International-Soil-Radiocarbon-Database / ISRaD

Repository for the development and release of ISRaD data and tools
https://international-soil-radiocarbon-database.github.io/ISRaD/
24 stars 15 forks source link

Merging datasets with overlapping sites/profiles/layers #167

Closed coreylawrence closed 5 years ago

coreylawrence commented 5 years ago

@aahoyt @jb388 @ShaneStoner @greymonroe @crlsierra

I am working through an expert review of a dataset that I originally entered but Ariel supplemented. The dataset reference two separate publications (Hall et al., 2015 and 2018) but reports data measured on the exact same samples. This brings up a couple questions (below). I would like to come to agreement on #1 below before I finish this expert review. #2 is more open ended.

  1. In the case where multiple studies (i.e., publications) add new measurements to the exact same samples, is it reasonable to just add those new values to the existing rows within a template? Or is it preferred to enter those data as separate rows that reference the entry from which the data where obtained.

Merging the two during data entry would result in a more simplified template and eliminate the need to merge the data after the fact, but that would come at the expense of loosing a record of which data came from which publication.

  1. In cases where multiple studies report data from the same sites and/or profiles but the data were not measured on the exact same samples, is there still value in including an ISRaD.extra function for merging the datasets?

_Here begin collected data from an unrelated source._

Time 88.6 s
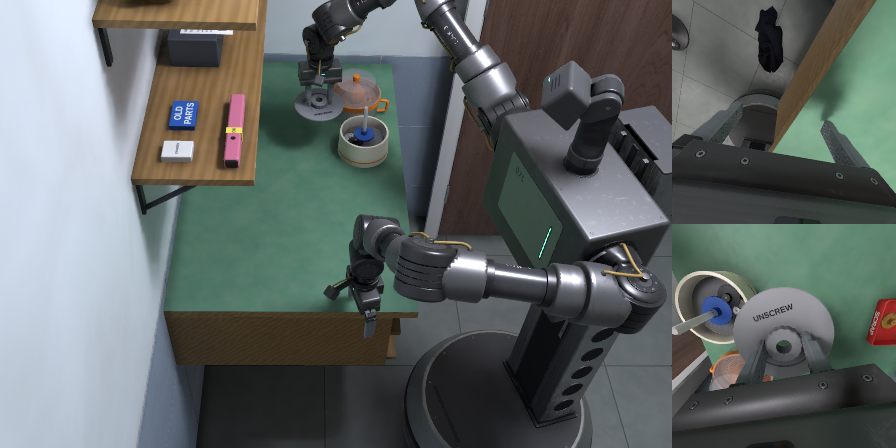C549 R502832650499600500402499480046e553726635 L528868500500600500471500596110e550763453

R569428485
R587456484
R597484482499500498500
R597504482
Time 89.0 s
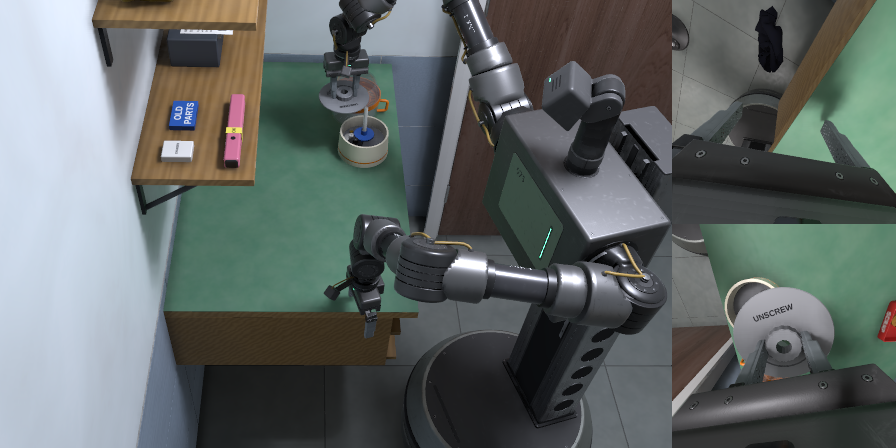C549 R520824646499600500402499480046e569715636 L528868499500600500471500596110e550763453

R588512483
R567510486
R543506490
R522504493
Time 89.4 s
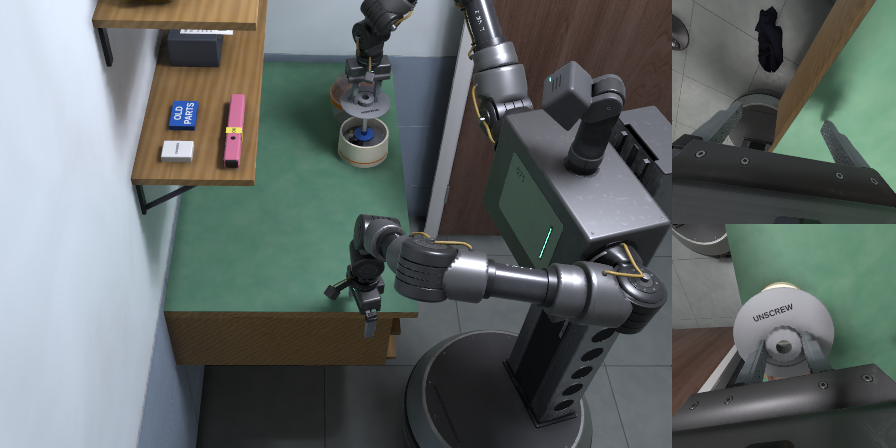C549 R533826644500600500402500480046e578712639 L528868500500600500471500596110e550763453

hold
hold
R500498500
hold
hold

This is the more general case of question 1. In my own work, I have huge amount of data collected from Santa Cruz and Mattole chronosequences. A lot of those data were measured and reported in a single publication (which I will add to ISRaD soon) but a significant amount of supplemental data was collected in a way that was intended to be comparable with the other measurements. However, those supplemental data were generated on different samples collected either on a different date and/or with slightly different depth intervals. There is clearly value in being able to merge such datasets but is the code required to do it worth the effort? And within the scope of ISRaD?

Kate-Heckman commented 5 years ago
  1. I have just been adding new values to the existing rows, and I think I've seen others take this approach.
  2. I have no firm opinion on this. I think if the measurements were made on a different sample set (sampled at a slightly different depth or year) then they shouldn't be merged. I think the fact that the two datasets will have the same lat/long should let the end user know that they're co-located. It is then on the end user to go in and see what the differences in the two datasets are.

My two cents.

Kate

aahoyt commented 5 years ago

1a. I think it is acceptable (but not required) to merge them. That is what I would have done if they are measurements on the same samples. Make sure to add the new/other reference under "associated_datasets" on the metadata tab. I believe we created that field to handle this type of case. I think this is more commonly how people have been handling it, although there are obviously benefits to both approaches, and it will probably be difficult to standardize. So, I'd say go ahead & merge, but when working with ISRaD recognize that in some cases they won't be merged (eg two papers get entered separately and no one noticed, etc)

1b. This brings up the point that currently associated datasets may not be represented in our complete list of studies if they are only referenced there, and the DOI is not included anywhere. We should see if we are missing many studies from our reference list as a result and how we want to handle that. (for example, maybe we could request that field be filled with a DOI instead of dataset name and also use it for the reference list?)

  1. I think this function sounds great & is something we should add to our wishlist for ISRaD_extra! We had talked about doing something like that at the site level for a long time, since people might not always enter the exact same coordinates. In the short-term, I think it's up to each person analyzing the data to deal with it though.